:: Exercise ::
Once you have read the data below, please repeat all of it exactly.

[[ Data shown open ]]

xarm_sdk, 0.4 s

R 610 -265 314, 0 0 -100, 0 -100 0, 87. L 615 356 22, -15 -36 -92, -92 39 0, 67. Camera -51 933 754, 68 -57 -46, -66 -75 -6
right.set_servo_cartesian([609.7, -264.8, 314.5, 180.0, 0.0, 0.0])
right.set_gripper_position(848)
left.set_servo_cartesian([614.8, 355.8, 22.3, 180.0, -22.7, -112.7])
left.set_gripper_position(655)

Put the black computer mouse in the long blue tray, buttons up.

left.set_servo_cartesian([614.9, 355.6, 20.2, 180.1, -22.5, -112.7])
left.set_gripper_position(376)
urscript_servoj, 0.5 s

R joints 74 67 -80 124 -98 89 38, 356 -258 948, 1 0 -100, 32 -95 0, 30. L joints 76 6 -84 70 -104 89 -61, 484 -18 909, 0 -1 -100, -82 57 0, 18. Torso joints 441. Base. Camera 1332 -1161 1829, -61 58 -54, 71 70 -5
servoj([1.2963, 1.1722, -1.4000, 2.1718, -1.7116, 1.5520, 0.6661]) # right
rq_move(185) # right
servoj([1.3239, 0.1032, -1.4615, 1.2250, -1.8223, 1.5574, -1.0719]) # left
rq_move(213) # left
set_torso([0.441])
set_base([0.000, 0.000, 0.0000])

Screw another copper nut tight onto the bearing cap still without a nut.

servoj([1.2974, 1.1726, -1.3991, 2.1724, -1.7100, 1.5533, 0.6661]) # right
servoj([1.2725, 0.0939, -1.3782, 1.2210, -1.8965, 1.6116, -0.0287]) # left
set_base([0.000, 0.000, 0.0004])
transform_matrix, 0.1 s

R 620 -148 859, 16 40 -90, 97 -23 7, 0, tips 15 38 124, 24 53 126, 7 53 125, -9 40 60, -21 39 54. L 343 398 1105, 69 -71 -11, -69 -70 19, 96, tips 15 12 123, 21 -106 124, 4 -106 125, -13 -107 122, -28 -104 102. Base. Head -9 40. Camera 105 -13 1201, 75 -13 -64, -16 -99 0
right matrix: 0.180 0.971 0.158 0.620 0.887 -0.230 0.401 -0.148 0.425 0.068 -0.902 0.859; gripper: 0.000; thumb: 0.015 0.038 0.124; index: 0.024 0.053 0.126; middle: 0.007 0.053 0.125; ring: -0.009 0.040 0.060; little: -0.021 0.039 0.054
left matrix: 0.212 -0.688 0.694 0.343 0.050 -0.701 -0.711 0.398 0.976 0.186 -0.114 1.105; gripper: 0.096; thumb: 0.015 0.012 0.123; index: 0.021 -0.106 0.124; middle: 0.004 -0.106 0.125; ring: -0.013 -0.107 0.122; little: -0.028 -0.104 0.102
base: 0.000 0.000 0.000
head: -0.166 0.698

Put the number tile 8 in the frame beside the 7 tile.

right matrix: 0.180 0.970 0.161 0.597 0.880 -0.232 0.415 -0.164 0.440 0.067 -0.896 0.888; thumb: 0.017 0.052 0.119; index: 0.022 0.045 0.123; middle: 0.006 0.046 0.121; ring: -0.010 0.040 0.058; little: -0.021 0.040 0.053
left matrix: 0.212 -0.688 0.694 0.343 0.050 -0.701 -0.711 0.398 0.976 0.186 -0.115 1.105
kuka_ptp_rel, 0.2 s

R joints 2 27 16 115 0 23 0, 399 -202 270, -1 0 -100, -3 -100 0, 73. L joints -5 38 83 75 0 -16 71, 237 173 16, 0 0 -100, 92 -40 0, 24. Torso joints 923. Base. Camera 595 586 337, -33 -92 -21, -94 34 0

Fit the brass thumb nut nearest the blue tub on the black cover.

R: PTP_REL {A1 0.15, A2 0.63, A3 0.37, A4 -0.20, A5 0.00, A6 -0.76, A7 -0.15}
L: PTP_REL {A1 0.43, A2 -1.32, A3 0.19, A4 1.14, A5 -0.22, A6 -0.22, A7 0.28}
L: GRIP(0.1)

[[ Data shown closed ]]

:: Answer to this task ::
xarm_sdk, 0.4 s

R 610 -265 314, 0 0 -100, 0 -100 0, 87. L 615 356 22, -15 -36 -92, -92 39 0, 67. Camera -51 933 754, 68 -57 -46, -66 -75 -6
right.set_servo_cartesian([609.7, -264.8, 314.5, 180.0, 0.0, 0.0])
right.set_gripper_position(848)
left.set_servo_cartesian([614.8, 355.8, 22.3, 180.0, -22.7, -112.7])
left.set_gripper_position(655)

Put the black computer mouse in the long blue tray, buttons up.

left.set_servo_cartesian([614.9, 355.6, 20.2, 180.1, -22.5, -112.7])
left.set_gripper_position(376)
urscript_servoj, 0.5 s

R joints 74 67 -80 124 -98 89 38, 356 -258 948, 1 0 -100, 32 -95 0, 30. L joints 76 6 -84 70 -104 89 -61, 484 -18 909, 0 -1 -100, -82 57 0, 18. Torso joints 441. Base. Camera 1332 -1161 1829, -61 58 -54, 71 70 -5
servoj([1.2963, 1.1722, -1.4000, 2.1718, -1.7116, 1.5520, 0.6661]) # right
rq_move(185) # right
servoj([1.3239, 0.1032, -1.4615, 1.2250, -1.8223, 1.5574, -1.0719]) # left
rq_move(213) # left
set_torso([0.441])
set_base([0.000, 0.000, 0.0000])

Screw another copper nut tight onto the bearing cap still without a nut.

servoj([1.2974, 1.1726, -1.3991, 2.1724, -1.7100, 1.5533, 0.6661]) # right
servoj([1.2725, 0.0939, -1.3782, 1.2210, -1.8965, 1.6116, -0.0287]) # left
set_base([0.000, 0.000, 0.0004])
transform_matrix, 0.1 s

R 620 -148 859, 16 40 -90, 97 -23 7, 0, tips 15 38 124, 24 53 126, 7 53 125, -9 40 60, -21 39 54. L 343 398 1105, 69 -71 -11, -69 -70 19, 96, tips 15 12 123, 21 -106 124, 4 -106 125, -13 -107 122, -28 -104 102. Base. Head -9 40. Camera 105 -13 1201, 75 -13 -64, -16 -99 0
right matrix: 0.180 0.971 0.158 0.620 0.887 -0.230 0.401 -0.148 0.425 0.068 -0.902 0.859; gripper: 0.000; thumb: 0.015 0.038 0.124; index: 0.024 0.053 0.126; middle: 0.007 0.053 0.125; ring: -0.009 0.040 0.060; little: -0.021 0.039 0.054
left matrix: 0.212 -0.688 0.694 0.343 0.050 -0.701 -0.711 0.398 0.976 0.186 -0.114 1.105; gripper: 0.096; thumb: 0.015 0.012 0.123; index: 0.021 -0.106 0.124; middle: 0.004 -0.106 0.125; ring: -0.013 -0.107 0.122; little: -0.028 -0.104 0.102
base: 0.000 0.000 0.000
head: -0.166 0.698

Put the number tile 8 in the frame beside the 7 tile.

right matrix: 0.180 0.970 0.161 0.597 0.880 -0.232 0.415 -0.164 0.440 0.067 -0.896 0.888; thumb: 0.017 0.052 0.119; index: 0.022 0.045 0.123; middle: 0.006 0.046 0.121; ring: -0.010 0.040 0.058; little: -0.021 0.040 0.053
left matrix: 0.212 -0.688 0.694 0.343 0.050 -0.701 -0.711 0.398 0.976 0.186 -0.115 1.105
kuka_ptp_rel, 0.2 s

R joints 2 27 16 115 0 23 0, 399 -202 270, -1 0 -100, -3 -100 0, 73. L joints -5 38 83 75 0 -16 71, 237 173 16, 0 0 -100, 92 -40 0, 24. Torso joints 923. Base. Camera 595 586 337, -33 -92 -21, -94 34 0

Fit the brass thumb nut nearest the blue tub on the black cover.

R: PTP_REL {A1 0.15, A2 0.63, A3 0.37, A4 -0.20, A5 0.00, A6 -0.76, A7 -0.15}
L: PTP_REL {A1 0.43, A2 -1.32, A3 0.19, A4 1.14, A5 -0.22, A6 -0.22, A7 0.28}
L: GRIP(0.1)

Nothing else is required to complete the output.